It’s about a 50/50 shot whether what you try will work. That’s not good enough to rely on when you’re away from your desk.
John Voorhees, MacStories, March 2026

The good reason to keep the hands local

Let me argue the other side for a second, because the local design isn’t lazy. It’s the opposite. A cloud agent boots a blank virtual machine somewhere in a data center. It has no idea what’s in your Downloads folder, it isn’t signed into your email, your Notion isn’t connected. To do real work it needs you to upload and re-authenticate everything first. Dispatch skips all of that. It runs where you already live, so it can grab the contract you saved last Tuesday without you uploading a thing. Anthropic’s own description of Cowork leans on exactly this: it runs “where most knowledge work is done: in local files, folders, and the applications people use every day.”[12]

The case for local

  • Touches your real files, the ones you never uploaded anywhere
  • Uses the apps you’re already logged into, no re-authenticating
  • Your connectors (Notion, Slack, calendar) are already wired up

The cost of local

  • The machine has to stay awake, lid open, app running
  • macOS only, one task at a time
  • Whatever’s on your screen is visible to Claude, so it’s your risk

The advantage comes welded to a constraint. To reach your real stuff, Claude has to run on the machine that holds it, and that machine has to be awake. You also hand it a lot of trust. Anthropic warns that Claude can see whatever is on your approved screens, “including personal data, sensitive documents, or private information,” which is why one reporter’s IT department made her run the whole experiment on a throwaway laptop.[8]
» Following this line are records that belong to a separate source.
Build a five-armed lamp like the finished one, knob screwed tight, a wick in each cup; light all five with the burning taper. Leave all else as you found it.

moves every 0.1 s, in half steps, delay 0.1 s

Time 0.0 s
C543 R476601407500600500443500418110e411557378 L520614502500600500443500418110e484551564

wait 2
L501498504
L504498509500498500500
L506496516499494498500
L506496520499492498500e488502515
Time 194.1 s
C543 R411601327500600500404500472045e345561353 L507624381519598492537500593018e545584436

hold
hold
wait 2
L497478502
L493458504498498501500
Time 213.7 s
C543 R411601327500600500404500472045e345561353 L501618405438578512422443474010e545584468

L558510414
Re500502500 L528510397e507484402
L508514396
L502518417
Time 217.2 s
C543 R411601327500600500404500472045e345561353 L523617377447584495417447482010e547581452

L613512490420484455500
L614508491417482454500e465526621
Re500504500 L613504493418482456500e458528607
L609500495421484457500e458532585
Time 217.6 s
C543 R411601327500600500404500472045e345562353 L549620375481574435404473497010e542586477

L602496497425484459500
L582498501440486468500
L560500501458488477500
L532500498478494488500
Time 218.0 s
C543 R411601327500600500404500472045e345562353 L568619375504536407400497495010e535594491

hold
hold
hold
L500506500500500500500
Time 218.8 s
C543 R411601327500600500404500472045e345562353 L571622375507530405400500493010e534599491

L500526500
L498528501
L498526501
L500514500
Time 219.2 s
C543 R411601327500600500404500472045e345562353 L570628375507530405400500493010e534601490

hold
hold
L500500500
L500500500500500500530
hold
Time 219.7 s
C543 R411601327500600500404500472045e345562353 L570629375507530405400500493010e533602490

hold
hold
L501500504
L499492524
Everyone else already moved the hands to the cloud

This is where the half-step shows. Dispatch is the only serious agent that makes you keep a machine awake. The rest run in a data center and keep working with your laptop shut.[10,11]

AgentWhere it runsWorks with your laptop closed?
Claude DispatchYour desktop (local)No
Claude Code on the web (Anthropic)Anthropic’s cloudYes
ChatGPT agent (OpenAI)OpenAI’s cloudYes
Gemini agents (Google)Google’s cloudYes

Takeaway

Anthropic isn’t behind here, which is the interesting part. It already runs a cloud agent that works while your laptop sleeps. It just doesn’t point that agent at your desktop.

The clearest tell is Anthropic’s own lineup. Claude Code on the web, the cloud version of its coding agent, runs on Anthropic-managed machines; you close your laptop and it keeps going.[9] The cloud routines it shipped earlier this year run on its servers too, on a schedule, nothing open on your desk. So Anthropic plainly knows how to build the always-on version. It ships one for code. Dispatch is the same idea pointed at your files and your apps, except those still live on your laptop, so the agent is stuck there with them. I think Dispatch is a placeholder for a product that doesn’t exist yet: a cloud agent that can reach into your real desktop without that desktop being on. The awake-laptop rule is the seam where the missing piece shows through.

So, should you use it?

If your tasks are the find-and-summarize kind, and you don’t mind leaving a machine awake, it’s a real time-saver today. The wins testers report are exactly those: email triage, digging a file out of a folder you can’t remember the name of, pulling a number from a spreadsheet.[6] Ask it to act across apps and it’s a coin flip, so check the result. And if your dream is to fire off a job and snap your laptop shut, that isn’t this product. That’s the next one.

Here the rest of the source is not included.